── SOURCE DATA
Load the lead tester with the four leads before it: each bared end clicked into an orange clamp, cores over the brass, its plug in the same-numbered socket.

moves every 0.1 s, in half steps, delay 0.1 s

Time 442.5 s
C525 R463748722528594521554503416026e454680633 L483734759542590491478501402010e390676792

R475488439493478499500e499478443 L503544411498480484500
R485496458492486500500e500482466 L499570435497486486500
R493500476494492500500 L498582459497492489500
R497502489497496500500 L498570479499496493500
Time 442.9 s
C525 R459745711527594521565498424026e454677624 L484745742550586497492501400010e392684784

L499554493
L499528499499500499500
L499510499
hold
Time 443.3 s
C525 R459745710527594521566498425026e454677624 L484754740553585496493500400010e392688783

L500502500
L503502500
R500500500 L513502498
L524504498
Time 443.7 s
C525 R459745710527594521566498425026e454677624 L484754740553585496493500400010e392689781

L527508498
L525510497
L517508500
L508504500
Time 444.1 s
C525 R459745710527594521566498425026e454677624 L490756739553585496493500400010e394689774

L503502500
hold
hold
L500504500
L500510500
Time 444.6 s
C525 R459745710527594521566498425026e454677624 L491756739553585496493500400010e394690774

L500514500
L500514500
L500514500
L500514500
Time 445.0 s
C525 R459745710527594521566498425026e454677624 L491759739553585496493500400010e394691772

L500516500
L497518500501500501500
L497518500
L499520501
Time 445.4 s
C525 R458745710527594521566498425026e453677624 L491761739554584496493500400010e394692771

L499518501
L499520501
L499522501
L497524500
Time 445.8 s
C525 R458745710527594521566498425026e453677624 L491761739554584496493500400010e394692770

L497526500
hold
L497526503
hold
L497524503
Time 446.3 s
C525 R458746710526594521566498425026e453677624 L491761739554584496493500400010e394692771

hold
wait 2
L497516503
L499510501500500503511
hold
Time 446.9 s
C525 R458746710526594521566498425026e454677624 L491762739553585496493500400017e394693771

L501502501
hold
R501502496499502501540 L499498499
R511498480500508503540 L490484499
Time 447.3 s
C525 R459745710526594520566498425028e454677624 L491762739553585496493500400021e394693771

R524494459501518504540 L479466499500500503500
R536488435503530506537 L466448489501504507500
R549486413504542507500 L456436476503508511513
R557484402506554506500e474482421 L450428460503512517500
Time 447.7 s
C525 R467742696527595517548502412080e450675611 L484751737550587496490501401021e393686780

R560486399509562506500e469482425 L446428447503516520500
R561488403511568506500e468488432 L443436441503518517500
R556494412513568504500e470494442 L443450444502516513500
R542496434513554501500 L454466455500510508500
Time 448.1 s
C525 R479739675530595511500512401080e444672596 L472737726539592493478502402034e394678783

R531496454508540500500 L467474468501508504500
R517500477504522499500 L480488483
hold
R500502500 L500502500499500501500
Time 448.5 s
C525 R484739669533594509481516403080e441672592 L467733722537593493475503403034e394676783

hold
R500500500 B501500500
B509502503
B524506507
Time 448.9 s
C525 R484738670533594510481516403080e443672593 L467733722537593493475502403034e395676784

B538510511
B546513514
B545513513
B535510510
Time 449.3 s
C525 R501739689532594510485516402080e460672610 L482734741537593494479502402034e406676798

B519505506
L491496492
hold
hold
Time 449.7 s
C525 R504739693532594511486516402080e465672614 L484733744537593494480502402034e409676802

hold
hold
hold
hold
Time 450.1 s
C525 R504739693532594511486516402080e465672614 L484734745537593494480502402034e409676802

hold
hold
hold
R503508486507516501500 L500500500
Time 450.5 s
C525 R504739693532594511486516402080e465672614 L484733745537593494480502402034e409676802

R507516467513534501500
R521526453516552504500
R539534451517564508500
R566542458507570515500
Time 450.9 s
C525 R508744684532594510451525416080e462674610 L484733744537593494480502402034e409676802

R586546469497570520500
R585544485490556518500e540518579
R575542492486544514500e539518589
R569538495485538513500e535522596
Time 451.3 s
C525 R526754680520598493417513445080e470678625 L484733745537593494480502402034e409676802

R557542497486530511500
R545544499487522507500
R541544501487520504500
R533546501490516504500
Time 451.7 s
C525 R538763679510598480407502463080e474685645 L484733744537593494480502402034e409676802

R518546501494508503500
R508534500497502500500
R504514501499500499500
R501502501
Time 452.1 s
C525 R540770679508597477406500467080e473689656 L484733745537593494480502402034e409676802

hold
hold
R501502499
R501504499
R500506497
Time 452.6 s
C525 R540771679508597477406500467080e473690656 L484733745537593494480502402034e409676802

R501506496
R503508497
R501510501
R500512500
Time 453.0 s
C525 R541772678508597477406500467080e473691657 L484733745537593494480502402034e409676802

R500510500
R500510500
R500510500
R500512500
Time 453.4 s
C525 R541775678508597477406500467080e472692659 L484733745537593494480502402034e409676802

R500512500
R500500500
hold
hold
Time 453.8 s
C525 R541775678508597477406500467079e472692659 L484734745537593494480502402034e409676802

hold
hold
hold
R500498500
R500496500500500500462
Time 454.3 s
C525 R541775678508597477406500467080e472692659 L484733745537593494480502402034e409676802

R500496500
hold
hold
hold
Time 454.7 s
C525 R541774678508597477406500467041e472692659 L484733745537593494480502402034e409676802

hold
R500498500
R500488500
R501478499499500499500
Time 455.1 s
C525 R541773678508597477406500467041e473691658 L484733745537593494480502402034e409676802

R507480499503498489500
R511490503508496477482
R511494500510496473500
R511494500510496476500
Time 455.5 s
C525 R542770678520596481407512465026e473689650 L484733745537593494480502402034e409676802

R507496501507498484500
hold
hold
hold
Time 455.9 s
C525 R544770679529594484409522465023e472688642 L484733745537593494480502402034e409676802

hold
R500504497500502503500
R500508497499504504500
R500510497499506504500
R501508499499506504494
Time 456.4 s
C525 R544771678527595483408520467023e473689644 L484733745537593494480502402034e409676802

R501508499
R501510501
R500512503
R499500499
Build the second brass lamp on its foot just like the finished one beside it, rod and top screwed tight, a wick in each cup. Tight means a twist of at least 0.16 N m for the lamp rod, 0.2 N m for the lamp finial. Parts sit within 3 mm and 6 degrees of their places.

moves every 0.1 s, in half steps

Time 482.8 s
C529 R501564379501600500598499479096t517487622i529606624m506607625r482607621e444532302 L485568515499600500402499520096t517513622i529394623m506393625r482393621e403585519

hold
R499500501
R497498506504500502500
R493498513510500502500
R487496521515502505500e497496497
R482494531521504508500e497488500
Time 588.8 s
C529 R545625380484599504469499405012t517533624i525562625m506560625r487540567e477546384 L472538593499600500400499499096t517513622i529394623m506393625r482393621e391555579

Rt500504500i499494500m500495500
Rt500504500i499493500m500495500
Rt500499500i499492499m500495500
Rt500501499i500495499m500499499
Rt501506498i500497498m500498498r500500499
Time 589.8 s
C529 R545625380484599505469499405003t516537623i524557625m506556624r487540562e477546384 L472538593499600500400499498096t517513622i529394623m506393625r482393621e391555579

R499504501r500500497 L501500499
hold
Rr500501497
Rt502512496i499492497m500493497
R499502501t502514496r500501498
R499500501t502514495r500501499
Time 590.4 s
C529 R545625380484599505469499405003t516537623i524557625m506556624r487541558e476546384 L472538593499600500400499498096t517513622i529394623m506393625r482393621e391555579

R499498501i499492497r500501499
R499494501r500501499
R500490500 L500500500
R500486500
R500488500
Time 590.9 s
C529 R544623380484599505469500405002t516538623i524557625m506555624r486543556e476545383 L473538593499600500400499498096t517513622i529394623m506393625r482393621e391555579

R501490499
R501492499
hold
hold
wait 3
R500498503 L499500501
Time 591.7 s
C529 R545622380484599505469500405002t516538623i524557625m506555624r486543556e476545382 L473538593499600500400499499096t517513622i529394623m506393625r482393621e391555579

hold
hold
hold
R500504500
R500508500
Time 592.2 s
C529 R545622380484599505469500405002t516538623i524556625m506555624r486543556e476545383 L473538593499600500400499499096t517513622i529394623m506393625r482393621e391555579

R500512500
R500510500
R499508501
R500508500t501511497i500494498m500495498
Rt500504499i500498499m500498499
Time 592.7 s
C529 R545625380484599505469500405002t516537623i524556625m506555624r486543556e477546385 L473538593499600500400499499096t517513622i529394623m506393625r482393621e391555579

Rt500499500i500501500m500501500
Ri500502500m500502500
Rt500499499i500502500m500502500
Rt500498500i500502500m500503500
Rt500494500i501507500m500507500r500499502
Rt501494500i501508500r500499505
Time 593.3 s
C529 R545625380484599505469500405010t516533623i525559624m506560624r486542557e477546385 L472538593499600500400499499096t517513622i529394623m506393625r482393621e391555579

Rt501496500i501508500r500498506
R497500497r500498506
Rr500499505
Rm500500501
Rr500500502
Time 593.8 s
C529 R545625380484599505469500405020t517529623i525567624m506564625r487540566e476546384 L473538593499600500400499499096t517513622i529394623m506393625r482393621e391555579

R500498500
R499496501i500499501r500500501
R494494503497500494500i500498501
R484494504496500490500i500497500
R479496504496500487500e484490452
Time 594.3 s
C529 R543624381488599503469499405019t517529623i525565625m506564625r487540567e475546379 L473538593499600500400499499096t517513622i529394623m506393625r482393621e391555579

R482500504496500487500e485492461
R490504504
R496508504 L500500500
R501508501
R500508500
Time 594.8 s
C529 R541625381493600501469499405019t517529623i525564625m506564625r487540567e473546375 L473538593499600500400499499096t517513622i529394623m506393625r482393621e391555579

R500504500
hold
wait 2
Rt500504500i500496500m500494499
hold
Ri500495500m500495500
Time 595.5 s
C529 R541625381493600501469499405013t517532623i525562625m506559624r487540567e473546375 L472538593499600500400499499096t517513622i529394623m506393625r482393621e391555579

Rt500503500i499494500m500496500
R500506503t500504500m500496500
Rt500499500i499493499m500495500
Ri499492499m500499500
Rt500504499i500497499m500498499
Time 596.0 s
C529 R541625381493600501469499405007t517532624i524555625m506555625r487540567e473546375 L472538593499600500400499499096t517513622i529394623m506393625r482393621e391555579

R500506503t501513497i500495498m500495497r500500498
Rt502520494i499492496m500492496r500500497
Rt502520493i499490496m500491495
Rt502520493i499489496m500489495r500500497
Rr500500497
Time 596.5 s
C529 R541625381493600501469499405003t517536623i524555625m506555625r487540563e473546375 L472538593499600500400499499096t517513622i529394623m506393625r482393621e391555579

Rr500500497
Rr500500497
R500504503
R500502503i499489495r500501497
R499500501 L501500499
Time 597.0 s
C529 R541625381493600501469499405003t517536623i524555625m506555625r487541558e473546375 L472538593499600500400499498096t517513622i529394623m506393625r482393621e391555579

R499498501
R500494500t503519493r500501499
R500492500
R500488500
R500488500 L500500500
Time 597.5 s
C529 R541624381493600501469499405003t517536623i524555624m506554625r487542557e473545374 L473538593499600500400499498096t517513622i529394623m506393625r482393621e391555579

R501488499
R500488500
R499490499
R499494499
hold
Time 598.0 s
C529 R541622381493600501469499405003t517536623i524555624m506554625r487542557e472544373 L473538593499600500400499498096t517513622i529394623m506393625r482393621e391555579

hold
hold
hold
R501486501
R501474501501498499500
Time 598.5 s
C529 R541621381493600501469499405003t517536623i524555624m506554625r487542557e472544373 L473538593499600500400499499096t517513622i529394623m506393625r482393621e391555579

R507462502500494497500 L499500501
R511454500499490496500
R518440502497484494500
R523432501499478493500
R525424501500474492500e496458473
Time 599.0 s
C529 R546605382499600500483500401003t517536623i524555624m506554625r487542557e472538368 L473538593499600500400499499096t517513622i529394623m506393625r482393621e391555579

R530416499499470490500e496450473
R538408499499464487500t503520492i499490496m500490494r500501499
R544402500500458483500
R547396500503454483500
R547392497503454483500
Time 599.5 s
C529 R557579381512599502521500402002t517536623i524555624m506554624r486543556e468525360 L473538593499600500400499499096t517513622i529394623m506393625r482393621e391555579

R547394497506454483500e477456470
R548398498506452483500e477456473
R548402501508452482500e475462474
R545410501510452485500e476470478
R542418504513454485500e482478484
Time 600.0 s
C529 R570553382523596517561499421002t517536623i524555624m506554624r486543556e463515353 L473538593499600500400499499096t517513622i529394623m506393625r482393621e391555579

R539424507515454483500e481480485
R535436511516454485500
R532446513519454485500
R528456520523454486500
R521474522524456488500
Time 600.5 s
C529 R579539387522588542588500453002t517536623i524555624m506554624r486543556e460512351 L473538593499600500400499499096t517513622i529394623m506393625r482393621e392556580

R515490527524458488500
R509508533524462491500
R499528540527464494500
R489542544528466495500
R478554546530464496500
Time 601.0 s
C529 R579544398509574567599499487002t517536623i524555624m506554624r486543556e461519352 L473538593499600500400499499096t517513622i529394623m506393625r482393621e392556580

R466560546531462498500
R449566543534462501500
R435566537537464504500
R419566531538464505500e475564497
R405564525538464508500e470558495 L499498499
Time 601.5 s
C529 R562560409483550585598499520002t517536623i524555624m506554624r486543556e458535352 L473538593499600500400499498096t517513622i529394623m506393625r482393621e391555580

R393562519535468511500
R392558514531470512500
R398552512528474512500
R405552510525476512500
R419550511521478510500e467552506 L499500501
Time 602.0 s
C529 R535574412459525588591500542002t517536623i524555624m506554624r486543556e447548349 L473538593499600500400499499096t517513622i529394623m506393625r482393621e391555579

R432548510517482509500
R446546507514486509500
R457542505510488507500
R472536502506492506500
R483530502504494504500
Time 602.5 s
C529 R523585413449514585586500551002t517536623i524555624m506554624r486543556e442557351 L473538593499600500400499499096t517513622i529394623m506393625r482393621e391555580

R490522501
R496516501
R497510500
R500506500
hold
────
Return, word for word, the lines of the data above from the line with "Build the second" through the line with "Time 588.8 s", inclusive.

Build the second brass lamp on its foot just like the finished one beside it, rod and top screwed tight, a wick in each cup. Tight means a twist of at least 0.16 N m for the lamp rod, 0.2 N m for the lamp finial. Parts sit within 3 mm and 6 degrees of their places.

moves every 0.1 s, in half steps

Time 482.8 s
C529 R501564379501600500598499479096t517487622i529606624m506607625r482607621e444532302 L485568515499600500402499520096t517513622i529394623m506393625r482393621e403585519

hold
R499500501
R497498506504500502500
R493498513510500502500
R487496521515502505500e497496497
R482494531521504508500e497488500
Time 588.8 s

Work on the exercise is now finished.